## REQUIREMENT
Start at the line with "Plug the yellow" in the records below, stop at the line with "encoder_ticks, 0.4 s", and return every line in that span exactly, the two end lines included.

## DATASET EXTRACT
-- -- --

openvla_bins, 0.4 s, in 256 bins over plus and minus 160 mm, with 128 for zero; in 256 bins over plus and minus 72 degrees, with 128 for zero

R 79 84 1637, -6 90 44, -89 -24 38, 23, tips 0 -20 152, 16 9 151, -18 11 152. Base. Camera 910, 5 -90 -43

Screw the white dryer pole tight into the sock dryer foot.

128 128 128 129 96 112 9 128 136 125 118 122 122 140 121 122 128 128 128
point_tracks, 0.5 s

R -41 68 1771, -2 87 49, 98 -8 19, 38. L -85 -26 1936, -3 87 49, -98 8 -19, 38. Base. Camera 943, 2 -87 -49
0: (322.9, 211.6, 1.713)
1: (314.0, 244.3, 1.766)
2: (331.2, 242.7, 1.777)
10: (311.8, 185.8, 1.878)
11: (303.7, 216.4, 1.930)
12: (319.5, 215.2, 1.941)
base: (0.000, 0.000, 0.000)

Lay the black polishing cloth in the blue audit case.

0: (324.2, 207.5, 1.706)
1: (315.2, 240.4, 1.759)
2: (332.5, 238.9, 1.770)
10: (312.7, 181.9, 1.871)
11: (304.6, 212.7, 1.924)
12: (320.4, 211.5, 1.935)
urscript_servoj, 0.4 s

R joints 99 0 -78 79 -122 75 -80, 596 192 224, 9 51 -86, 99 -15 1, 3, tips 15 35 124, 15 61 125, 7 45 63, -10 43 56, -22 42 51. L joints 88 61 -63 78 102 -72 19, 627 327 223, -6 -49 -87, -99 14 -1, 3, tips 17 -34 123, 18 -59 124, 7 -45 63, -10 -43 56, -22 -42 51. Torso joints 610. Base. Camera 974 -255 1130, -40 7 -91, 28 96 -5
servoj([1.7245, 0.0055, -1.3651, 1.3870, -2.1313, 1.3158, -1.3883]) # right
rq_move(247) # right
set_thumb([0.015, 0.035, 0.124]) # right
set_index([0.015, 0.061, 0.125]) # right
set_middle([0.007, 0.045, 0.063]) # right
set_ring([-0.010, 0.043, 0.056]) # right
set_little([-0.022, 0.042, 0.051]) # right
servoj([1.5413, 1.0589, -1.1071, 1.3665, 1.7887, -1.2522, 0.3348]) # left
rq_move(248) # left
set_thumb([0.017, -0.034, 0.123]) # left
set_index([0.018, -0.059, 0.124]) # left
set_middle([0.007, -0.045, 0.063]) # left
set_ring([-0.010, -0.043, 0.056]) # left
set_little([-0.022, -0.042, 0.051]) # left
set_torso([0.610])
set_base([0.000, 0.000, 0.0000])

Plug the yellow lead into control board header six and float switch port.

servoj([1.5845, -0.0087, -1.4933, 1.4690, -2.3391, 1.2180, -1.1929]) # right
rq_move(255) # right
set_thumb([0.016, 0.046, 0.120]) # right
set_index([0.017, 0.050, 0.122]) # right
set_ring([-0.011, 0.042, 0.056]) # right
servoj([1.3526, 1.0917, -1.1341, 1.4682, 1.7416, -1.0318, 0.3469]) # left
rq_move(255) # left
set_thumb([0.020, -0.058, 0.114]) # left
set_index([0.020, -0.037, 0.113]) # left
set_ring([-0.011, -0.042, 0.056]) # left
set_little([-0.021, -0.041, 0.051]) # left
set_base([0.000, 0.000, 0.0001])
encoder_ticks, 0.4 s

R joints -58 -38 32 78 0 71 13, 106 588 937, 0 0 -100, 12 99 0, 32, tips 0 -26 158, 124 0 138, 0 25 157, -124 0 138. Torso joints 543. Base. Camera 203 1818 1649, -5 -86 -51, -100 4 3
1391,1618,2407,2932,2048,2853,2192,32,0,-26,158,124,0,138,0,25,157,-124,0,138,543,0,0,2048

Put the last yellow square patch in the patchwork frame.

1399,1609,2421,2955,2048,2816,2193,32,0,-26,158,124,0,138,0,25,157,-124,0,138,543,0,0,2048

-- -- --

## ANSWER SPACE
Plug the yellow lead into control board header six and float switch port.

servoj([1.5845, -0.0087, -1.4933, 1.4690, -2.3391, 1.2180, -1.1929]) # right
rq_move(255) # right
set_thumb([0.016, 0.046, 0.120]) # right
set_index([0.017, 0.050, 0.122]) # right
set_ring([-0.011, 0.042, 0.056]) # right
servoj([1.3526, 1.0917, -1.1341, 1.4682, 1.7416, -1.0318, 0.3469]) # left
rq_move(255) # left
set_thumb([0.020, -0.058, 0.114]) # left
set_index([0.020, -0.037, 0.113]) # left
set_ring([-0.011, -0.042, 0.056]) # left
set_little([-0.021, -0.041, 0.051]) # left
set_base([0.000, 0.000, 0.0001])
encoder_ticks, 0.4 s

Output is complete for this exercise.